それで何か捉え方や振る舞いが切り替わるならともかく、そうではなくただただ今の自分が辛くなってしまうだけのことがほとんどです。

そうか、だからマインドフルネスが有効なんだな、とちょっと納得。

「いつ咲くのかな、去年はいつだったかな」と桜の木を見ながら考えていても、そんな私の思いをはるかに飛び越えて、ちゃんと「咲く日」はやって来た。それも、私の想像よりもっと早く、もっと唐突に。

ついつい物事を悲観したり希望を見失ったりしそうになる時は、この桜のことを思い出そう、と思いました。
「まだ咲かない」と嘆くのではなく、「大丈夫、ちゃんと咲くさ」と信じて「今ここ」にある自分に感謝しつつ大切にしていれば、思っているよりも早く開花の日は来るものだ、と。

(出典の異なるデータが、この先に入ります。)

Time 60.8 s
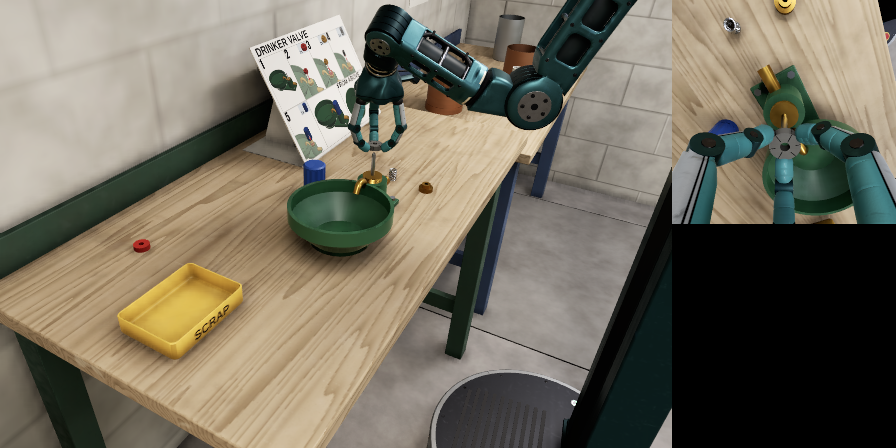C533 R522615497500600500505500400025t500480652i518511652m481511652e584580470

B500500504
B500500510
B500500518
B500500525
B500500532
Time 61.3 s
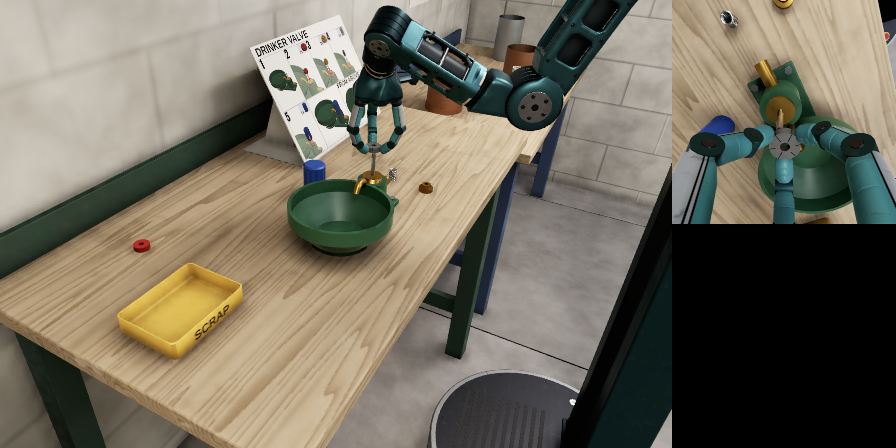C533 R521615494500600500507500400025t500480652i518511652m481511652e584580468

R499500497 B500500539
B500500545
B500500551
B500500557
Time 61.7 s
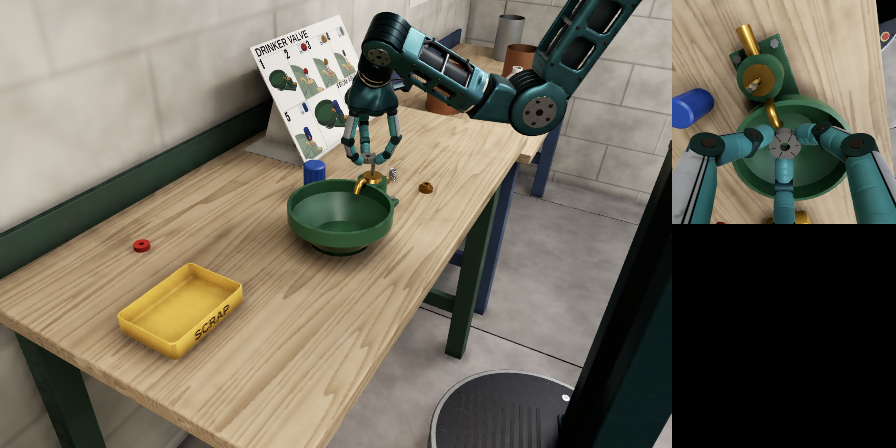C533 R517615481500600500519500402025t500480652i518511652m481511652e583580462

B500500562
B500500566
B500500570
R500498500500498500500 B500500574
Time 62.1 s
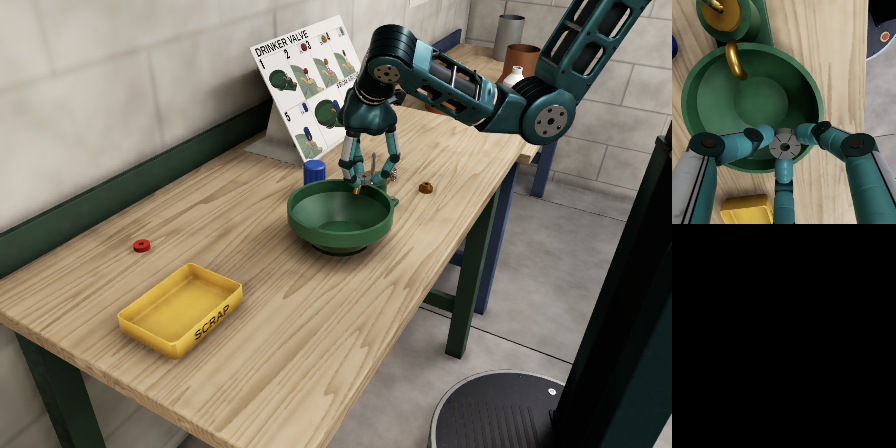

「明日のことまで思い悩むな」というイエスの言葉は、「どうとでもなるから心配するな」という投げやりな励ましではなく、「大丈夫、あなたの心配を超えて神さまはちゃんとあなたを導いてくださるから、今のあなたを大事にしてね」という労りのメッセージなのかなと思います。

絶望しか見出せないように思えてしまう昨今の世の中です。「希望の花はまだ咲かない」「希望の花はもう咲かないのではないか」とつい嘆息しがちな今日この頃。
でも、「希望の花は必ず咲く。それも、遠からず」。そのように信じて、今の自分の持ち場を守っていかねばな、と思わされました。